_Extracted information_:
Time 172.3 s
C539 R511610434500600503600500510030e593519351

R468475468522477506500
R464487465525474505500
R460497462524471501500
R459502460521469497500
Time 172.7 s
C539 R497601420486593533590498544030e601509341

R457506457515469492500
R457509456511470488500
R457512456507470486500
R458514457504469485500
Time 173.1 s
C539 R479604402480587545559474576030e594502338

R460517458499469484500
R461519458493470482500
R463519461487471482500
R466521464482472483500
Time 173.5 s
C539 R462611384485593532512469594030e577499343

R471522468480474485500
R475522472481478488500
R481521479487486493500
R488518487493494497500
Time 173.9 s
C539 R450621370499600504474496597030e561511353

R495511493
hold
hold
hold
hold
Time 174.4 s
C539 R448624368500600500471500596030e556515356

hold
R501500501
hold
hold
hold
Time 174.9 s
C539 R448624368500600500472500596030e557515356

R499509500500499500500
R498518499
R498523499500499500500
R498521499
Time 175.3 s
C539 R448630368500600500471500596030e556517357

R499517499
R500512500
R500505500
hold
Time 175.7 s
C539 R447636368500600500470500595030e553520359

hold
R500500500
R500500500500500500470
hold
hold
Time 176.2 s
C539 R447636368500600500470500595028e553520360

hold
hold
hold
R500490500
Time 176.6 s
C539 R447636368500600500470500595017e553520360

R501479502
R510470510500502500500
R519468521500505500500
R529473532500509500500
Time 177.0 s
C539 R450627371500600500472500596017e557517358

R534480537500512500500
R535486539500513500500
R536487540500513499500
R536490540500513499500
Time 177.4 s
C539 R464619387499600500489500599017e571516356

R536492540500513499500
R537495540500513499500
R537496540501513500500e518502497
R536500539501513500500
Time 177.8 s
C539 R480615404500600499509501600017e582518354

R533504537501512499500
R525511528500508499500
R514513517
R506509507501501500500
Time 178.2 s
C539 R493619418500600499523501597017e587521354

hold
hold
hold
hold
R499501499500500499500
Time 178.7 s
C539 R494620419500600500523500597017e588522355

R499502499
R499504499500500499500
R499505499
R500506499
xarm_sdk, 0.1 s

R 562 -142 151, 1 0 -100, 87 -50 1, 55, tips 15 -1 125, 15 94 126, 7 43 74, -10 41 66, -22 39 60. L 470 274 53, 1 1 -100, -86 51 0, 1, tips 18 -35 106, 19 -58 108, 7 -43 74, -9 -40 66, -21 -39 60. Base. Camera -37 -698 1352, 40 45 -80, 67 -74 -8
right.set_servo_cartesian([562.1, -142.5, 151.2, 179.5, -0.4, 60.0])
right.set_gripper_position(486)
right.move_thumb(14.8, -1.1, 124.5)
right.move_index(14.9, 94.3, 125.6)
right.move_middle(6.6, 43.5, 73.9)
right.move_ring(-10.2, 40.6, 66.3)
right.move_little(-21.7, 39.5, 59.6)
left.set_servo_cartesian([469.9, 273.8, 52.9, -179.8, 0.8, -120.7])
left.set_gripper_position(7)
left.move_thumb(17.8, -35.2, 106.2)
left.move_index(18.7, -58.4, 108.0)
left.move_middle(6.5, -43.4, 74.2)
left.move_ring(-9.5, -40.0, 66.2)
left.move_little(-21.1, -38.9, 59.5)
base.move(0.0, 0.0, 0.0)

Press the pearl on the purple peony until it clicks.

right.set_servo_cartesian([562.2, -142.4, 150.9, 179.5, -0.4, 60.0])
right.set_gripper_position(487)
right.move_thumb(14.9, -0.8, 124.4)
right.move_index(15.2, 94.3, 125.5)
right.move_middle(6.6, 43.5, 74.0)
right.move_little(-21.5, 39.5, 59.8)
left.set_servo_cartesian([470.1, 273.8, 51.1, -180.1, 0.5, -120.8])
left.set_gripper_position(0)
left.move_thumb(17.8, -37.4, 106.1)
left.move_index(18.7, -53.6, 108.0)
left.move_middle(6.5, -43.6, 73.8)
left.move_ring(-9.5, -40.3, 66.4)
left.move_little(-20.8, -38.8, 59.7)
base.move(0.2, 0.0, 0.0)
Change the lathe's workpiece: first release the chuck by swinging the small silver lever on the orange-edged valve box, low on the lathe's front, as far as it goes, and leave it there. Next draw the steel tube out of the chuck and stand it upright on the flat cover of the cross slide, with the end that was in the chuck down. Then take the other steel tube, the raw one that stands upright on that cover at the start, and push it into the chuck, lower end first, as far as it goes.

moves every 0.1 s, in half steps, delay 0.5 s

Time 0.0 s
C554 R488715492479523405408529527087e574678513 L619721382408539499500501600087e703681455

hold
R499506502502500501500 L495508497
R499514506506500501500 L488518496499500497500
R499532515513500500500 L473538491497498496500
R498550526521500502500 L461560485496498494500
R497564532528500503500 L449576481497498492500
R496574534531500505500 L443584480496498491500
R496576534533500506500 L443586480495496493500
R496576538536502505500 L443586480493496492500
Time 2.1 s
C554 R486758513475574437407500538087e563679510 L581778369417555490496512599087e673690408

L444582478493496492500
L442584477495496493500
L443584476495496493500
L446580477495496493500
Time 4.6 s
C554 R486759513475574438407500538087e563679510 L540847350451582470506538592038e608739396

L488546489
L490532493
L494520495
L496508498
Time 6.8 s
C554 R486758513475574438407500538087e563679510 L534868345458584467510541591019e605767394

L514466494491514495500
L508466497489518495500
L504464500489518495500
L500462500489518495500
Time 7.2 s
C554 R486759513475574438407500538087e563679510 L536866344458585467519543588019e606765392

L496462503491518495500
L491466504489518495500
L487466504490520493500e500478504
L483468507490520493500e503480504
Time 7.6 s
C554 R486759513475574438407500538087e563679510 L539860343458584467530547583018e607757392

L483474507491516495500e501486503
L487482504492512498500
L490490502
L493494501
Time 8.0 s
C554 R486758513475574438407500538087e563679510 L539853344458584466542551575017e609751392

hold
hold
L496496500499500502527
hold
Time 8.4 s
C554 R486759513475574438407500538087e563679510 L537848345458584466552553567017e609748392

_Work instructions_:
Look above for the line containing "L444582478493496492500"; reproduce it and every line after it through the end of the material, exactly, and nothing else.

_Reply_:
L444582478493496492500
L442584477495496493500
L443584476495496493500
L446580477495496493500
Time 4.6 s
C554 R486759513475574438407500538087e563679510 L540847350451582470506538592038e608739396

L488546489
L490532493
L494520495
L496508498
Time 6.8 s
C554 R486758513475574438407500538087e563679510 L534868345458584467510541591019e605767394

L514466494491514495500
L508466497489518495500
L504464500489518495500
L500462500489518495500
Time 7.2 s
C554 R486759513475574438407500538087e563679510 L536866344458585467519543588019e606765392

L496462503491518495500
L491466504489518495500
L487466504490520493500e500478504
L483468507490520493500e503480504
Time 7.6 s
C554 R486759513475574438407500538087e563679510 L539860343458584467530547583018e607757392

L483474507491516495500e501486503
L487482504492512498500
L490490502
L493494501
Time 8.0 s
C554 R486758513475574438407500538087e563679510 L539853344458584466542551575017e609751392

hold
hold
L496496500499500502527
hold
Time 8.4 s
C554 R486759513475574438407500538087e563679510 L537848345458584466552553567017e609748392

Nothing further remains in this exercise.